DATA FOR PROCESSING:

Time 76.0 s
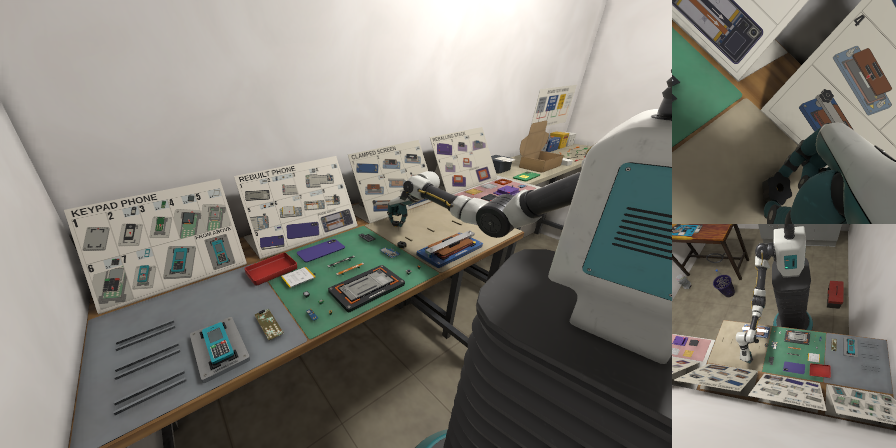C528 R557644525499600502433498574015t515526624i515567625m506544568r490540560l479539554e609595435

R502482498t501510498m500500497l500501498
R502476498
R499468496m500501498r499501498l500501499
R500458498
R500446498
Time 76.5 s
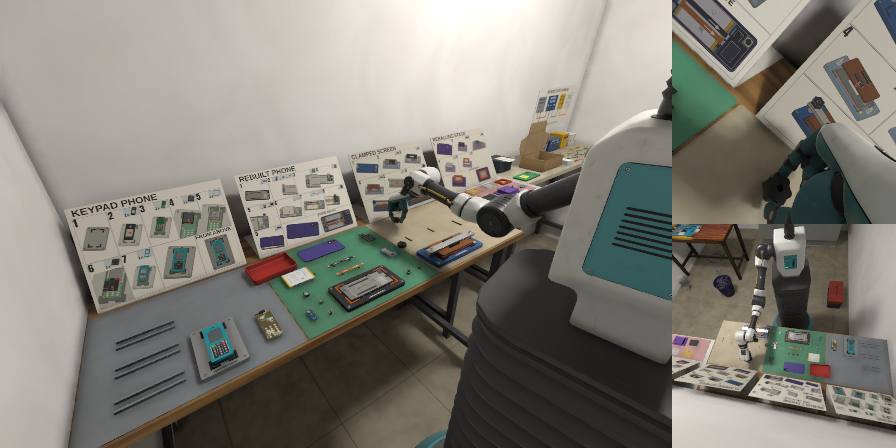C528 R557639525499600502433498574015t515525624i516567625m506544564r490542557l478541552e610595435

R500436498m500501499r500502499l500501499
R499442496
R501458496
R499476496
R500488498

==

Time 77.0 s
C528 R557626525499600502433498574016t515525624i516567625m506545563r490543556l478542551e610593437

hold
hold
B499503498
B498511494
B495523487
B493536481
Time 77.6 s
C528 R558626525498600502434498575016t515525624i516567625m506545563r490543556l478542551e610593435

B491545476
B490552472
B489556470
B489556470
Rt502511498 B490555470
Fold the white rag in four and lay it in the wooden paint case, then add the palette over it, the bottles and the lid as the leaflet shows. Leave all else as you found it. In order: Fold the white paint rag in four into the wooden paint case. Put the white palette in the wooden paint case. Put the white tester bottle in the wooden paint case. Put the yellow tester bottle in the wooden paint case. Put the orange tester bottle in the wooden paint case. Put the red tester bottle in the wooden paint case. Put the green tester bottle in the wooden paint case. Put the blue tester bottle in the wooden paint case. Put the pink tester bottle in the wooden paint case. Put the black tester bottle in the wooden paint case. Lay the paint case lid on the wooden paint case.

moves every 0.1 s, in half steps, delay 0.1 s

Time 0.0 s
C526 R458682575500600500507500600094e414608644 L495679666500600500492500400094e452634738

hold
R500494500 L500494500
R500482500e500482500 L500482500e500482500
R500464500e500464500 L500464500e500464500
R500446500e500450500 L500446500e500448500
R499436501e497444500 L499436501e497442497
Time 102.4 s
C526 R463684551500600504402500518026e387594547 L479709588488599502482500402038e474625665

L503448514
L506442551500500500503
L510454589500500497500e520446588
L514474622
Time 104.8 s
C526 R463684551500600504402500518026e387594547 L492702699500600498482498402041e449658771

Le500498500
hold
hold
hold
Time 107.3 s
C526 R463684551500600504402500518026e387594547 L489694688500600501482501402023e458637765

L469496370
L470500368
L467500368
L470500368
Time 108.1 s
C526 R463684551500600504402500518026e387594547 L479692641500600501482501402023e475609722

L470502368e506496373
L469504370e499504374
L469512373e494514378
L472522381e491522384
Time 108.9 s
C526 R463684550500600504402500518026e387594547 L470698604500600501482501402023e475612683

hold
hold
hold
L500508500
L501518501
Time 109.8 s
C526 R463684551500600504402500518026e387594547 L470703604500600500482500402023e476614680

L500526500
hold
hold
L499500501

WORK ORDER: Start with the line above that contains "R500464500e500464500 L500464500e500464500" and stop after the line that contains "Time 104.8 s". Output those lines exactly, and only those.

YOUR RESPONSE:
R500464500e500464500 L500464500e500464500
R500446500e500450500 L500446500e500448500
R499436501e497444500 L499436501e497442497
Time 102.4 s
C526 R463684551500600504402500518026e387594547 L479709588488599502482500402038e474625665

L503448514
L506442551500500500503
L510454589500500497500e520446588
L514474622
Time 104.8 s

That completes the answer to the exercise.